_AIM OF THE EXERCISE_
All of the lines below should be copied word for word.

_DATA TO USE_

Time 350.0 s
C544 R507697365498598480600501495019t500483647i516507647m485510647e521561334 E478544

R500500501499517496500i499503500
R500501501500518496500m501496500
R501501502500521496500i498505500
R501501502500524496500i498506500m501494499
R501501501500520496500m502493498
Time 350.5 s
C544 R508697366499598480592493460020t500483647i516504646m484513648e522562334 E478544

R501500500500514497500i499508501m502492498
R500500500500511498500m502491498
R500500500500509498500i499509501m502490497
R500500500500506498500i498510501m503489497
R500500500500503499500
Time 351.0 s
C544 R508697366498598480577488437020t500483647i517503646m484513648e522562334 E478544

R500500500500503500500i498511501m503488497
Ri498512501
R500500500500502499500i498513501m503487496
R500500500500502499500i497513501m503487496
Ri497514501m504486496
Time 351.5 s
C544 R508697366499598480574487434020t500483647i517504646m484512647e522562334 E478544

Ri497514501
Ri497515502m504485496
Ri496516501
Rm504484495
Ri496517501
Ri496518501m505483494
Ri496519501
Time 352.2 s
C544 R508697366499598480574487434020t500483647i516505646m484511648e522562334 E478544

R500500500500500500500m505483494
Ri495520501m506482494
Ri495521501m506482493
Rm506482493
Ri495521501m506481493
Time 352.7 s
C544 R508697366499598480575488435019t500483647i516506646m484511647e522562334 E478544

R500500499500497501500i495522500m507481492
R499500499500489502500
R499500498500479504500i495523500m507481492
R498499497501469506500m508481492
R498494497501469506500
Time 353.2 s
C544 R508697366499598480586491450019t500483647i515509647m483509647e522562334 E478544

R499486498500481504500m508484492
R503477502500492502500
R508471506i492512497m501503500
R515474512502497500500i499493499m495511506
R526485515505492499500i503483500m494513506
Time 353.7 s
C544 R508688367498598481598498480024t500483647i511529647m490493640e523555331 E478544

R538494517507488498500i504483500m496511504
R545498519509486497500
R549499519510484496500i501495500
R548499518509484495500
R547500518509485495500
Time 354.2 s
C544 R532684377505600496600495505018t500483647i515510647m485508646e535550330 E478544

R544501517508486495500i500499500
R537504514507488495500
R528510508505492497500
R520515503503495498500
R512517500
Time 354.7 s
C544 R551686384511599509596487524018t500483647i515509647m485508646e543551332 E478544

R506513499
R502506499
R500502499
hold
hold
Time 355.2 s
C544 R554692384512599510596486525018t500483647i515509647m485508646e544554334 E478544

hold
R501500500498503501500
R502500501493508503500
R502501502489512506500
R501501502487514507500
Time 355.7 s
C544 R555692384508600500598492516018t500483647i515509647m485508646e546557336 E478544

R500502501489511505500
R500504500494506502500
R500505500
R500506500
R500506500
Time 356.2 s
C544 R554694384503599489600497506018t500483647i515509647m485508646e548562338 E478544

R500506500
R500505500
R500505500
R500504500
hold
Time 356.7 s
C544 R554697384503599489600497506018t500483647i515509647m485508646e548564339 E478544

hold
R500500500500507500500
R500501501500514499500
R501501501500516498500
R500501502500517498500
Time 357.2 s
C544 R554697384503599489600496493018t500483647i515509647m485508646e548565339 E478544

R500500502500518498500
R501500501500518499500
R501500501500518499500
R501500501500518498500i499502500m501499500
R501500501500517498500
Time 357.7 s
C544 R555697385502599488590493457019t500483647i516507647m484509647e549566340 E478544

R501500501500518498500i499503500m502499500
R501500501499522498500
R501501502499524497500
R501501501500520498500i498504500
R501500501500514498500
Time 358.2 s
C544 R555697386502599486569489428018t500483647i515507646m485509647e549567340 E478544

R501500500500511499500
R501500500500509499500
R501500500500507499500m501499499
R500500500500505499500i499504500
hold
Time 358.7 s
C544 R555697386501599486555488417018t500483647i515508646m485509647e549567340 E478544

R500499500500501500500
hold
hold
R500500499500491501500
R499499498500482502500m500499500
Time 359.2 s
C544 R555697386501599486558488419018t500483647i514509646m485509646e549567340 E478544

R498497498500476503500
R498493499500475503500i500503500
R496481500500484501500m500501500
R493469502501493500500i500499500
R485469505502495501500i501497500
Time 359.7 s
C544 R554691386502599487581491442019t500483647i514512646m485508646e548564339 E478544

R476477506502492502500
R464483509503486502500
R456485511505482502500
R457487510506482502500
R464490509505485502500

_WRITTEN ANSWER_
Time 350.0 s
C544 R507697365498598480600501495019t500483647i516507647m485510647e521561334 E478544

R500500501499517496500i499503500
R500501501500518496500m501496500
R501501502500521496500i498505500
R501501502500524496500i498506500m501494499
R501501501500520496500m502493498
Time 350.5 s
C544 R508697366499598480592493460020t500483647i516504646m484513648e522562334 E478544

R501500500500514497500i499508501m502492498
R500500500500511498500m502491498
R500500500500509498500i499509501m502490497
R500500500500506498500i498510501m503489497
R500500500500503499500
Time 351.0 s
C544 R508697366498598480577488437020t500483647i517503646m484513648e522562334 E478544

R500500500500503500500i498511501m503488497
Ri498512501
R500500500500502499500i498513501m503487496
R500500500500502499500i497513501m503487496
Ri497514501m504486496
Time 351.5 s
C544 R508697366499598480574487434020t500483647i517504646m484512647e522562334 E478544

Ri497514501
Ri497515502m504485496
Ri496516501
Rm504484495
Ri496517501
Ri496518501m505483494
Ri496519501
Time 352.2 s
C544 R508697366499598480574487434020t500483647i516505646m484511648e522562334 E478544

R500500500500500500500m505483494
Ri495520501m506482494
Ri495521501m506482493
Rm506482493
Ri495521501m506481493
Time 352.7 s
C544 R508697366499598480575488435019t500483647i516506646m484511647e522562334 E478544

R500500499500497501500i495522500m507481492
R499500499500489502500
R499500498500479504500i495523500m507481492
R498499497501469506500m508481492
R498494497501469506500
Time 353.2 s
C544 R508697366499598480586491450019t500483647i515509647m483509647e522562334 E478544

R499486498500481504500m508484492
R503477502500492502500
R508471506i492512497m501503500
R515474512502497500500i499493499m495511506
R526485515505492499500i503483500m494513506
Time 353.7 s
C544 R508688367498598481598498480024t500483647i511529647m490493640e523555331 E478544

R538494517507488498500i504483500m496511504
R545498519509486497500
R549499519510484496500i501495500
R548499518509484495500
R547500518509485495500
Time 354.2 s
C544 R532684377505600496600495505018t500483647i515510647m485508646e535550330 E478544

R544501517508486495500i500499500
R537504514507488495500
R528510508505492497500
R520515503503495498500
R512517500
Time 354.7 s
C544 R551686384511599509596487524018t500483647i515509647m485508646e543551332 E478544

R506513499
R502506499
R500502499
hold
hold
Time 355.2 s
C544 R554692384512599510596486525018t500483647i515509647m485508646e544554334 E478544

hold
R501500500498503501500
R502500501493508503500
R502501502489512506500
R501501502487514507500
Time 355.7 s
C544 R555692384508600500598492516018t500483647i515509647m485508646e546557336 E478544

R500502501489511505500
R500504500494506502500
R500505500
R500506500
R500506500
Time 356.2 s
C544 R554694384503599489600497506018t500483647i515509647m485508646e548562338 E478544

R500506500
R500505500
R500505500
R500504500
hold
Time 356.7 s
C544 R554697384503599489600497506018t500483647i515509647m485508646e548564339 E478544

hold
R500500500500507500500
R500501501500514499500
R501501501500516498500
R500501502500517498500
Time 357.2 s
C544 R554697384503599489600496493018t500483647i515509647m485508646e548565339 E478544

R500500502500518498500
R501500501500518499500
R501500501500518499500
R501500501500518498500i499502500m501499500
R501500501500517498500
Time 357.7 s
C544 R555697385502599488590493457019t500483647i516507647m484509647e549566340 E478544

R501500501500518498500i499503500m502499500
R501500501499522498500
R501501502499524497500
R501501501500520498500i498504500
R501500501500514498500
Time 358.2 s
C544 R555697386502599486569489428018t500483647i515507646m485509647e549567340 E478544

R501500500500511499500
R501500500500509499500
R501500500500507499500m501499499
R500500500500505499500i499504500
hold
Time 358.7 s
C544 R555697386501599486555488417018t500483647i515508646m485509647e549567340 E478544

R500499500500501500500
hold
hold
R500500499500491501500
R499499498500482502500m500499500
Time 359.2 s
C544 R555697386501599486558488419018t500483647i514509646m485509646e549567340 E478544

R498497498500476503500
R498493499500475503500i500503500
R496481500500484501500m500501500
R493469502501493500500i500499500
R485469505502495501500i501497500
Time 359.7 s
C544 R554691386502599487581491442019t500483647i514512646m485508646e548564339 E478544

R476477506502492502500
R464483509503486502500
R456485511505482502500
R457487510506482502500
R464490509505485502500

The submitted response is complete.